Ollie admits there was bad communication from the Government with the new food regulations, requiring premises to specify and iteminise what customers are eating.
"The rationale behind it is to target the tiny minority, the quarter of one per cent, which are rogue pubs and operating without selling food," he explains. "The penalties are now very severe and pubs won't get their licences renewed if they step out of line."
A LVF spokesperson told the Sunday World that the future will be bleaker if pubs are not allowed to reopen in the next planned phase date of September 14.
"Eleven pubs that we know of in Dublin have closed their doors for good," a spokesperson told us.
"There are about 700 pubs in Dublin. A lot of pubs are now using nearby takeaways so numbers are blurred - there are maybe 550 pubs currently serving food in Dublin and about 200 pubs still closed.
"Well-known pubs such as McDaid's, Grogan's, The Swan on Aungier Street, are all still closed and nationally there are about 25,000 people impacted by the decision to keep pubs shut.

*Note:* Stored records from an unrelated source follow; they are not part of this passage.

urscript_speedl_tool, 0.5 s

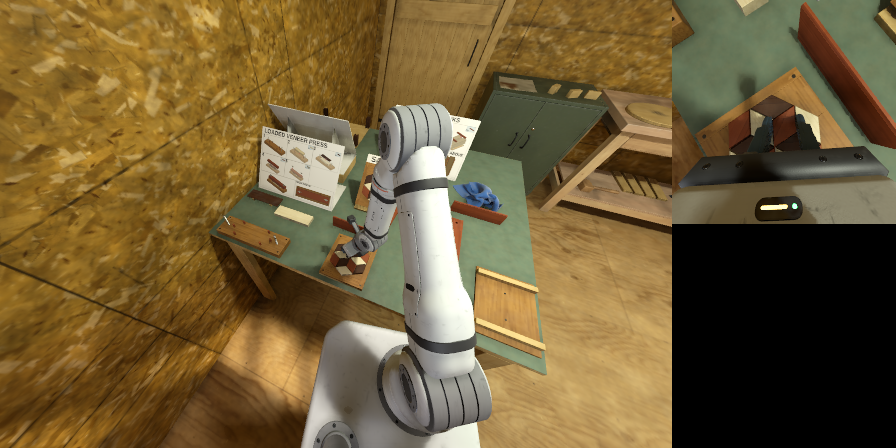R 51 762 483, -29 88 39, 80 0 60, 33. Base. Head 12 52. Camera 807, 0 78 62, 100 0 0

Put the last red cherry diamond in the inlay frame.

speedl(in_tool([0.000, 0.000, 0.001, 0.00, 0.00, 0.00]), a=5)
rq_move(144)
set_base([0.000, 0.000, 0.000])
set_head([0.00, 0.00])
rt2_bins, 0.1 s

"We are sending out the posters to all pubs across the country and it is highly visual in every constituency across the country.
"It's now become a headache for politicians as even junior ministers have become critical of it and the Tánaiste has said there needs to be a reopening soon.
"If nothing is agreed by next weekend it will be put off again and pubs won't reopen on September 14, which will be a disaster for our industry."